The column Stage shows number of clustering stage; the column Cluster Combined shows which clusters are combined at each stage; column Coefficients contains values of distance measure for every combined cases or clusters, in our example, these are values of squared Euclidian distance; column Stage Cluster First Appears shows ‘history of clustering’, that is, at which stage cluster 1 and cluster 2 previously appeared in this table; and, finally, last column Next Stage shows at which stage this new cluster will be further proceeded.

For example, in our table first line (Stage 1) shows that first of all cases 21 and 26 are combined with squared Euclidian distance 19.777. Values “0” in both columns for Stage Cluster First Appears show that previously these cases were not grouped with any other cases. Column Next Stage shows that this cluster will be further grouped at stage 6. Let us now look now at Stage 6: here case 20 and cluster containing case 21 are grouped together with squared Euclidian distance of 313.745. We also can see that case 20 was not previously grouped anywhere (value “0” in the column Stage Cluster First Appears), while case 21 was already grouped with another cases as stage 1 (value “1” in this column). Further this new cluster, containing now cases 20, 21 and 26, will be grouped with the next case (or cluster) at the stage 23.

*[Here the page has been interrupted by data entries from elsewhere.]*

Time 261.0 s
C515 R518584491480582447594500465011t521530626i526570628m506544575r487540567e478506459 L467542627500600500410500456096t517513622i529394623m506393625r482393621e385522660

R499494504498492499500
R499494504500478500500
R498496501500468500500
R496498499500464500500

The icicle plot got such name because in case of vertical icicle plot produced columns look like icicles hanging from the eaves. The icicle plot gives information about combining cases into clusters at each step of clustering; it graphically displays the information on agglomeration schedule. Near each case there are two columns – longer and shorter, for interpretation is used the shorter one. It is read ‘from bottom to up’: at beginning we have 42 clusters, when individual cases correspond to separate clusters; this stage is not shown. Then first two cases are grouped and after this we will have 41 clusters, it corresponds the longest columns – between cases “Levofloxacin” (case 26) and “Gatifloxacin” (case 21) ( ‘Stage 1’). At the next stage cases “Spiramycin” (case 40) and “Clindamycin” (case 16) are grouped (‘Stage 2’), after this we will have 40 clusters, which we can see at the vertical axe on the left scale. At the third stage cases “Streptomycin” (41) and “Lincomycin” (27) are grouped, and so on until the last free case (“Ciprofloxacin” – cases 14) will be grouped with cluster containing case 32 “Norfloxacin” (and all other cases previously attached to this cluster):

Dendrogram gives similar information but in another view. We can can see stages of combining cases into clusters, but its branching-type nature allows tracing backward or forwarding any individual case or clustering at any level. Dendrogram contains the scale corresponding distance between cases and clusters which gives information about similarity between them. The dendrogram is read from left to right: we can see consecutive grouping of individual cases into clusters:

From the dendrogram we can see that first seven antibiotics in upper part of it (gatifloxacin, levofloxacin, furagin, imipenem, meropenem, ciprofloxacin and gentamicin) are combined into separate cluster, in contrast to all other antibiotics. Looking into the table with original data, it becomes clear that this cluster contains the most active antibiotics.

In summary, comparing three clustering methods, we can see that resulting classifications are similar to some extent when the purpose is to select the most ‘extreme’ cases. Number of groups and their characteristics are easily detected in two-step and k-means clustering; however, inner structure of dataset can be revealed in the best way by hierarchical cluster analysis.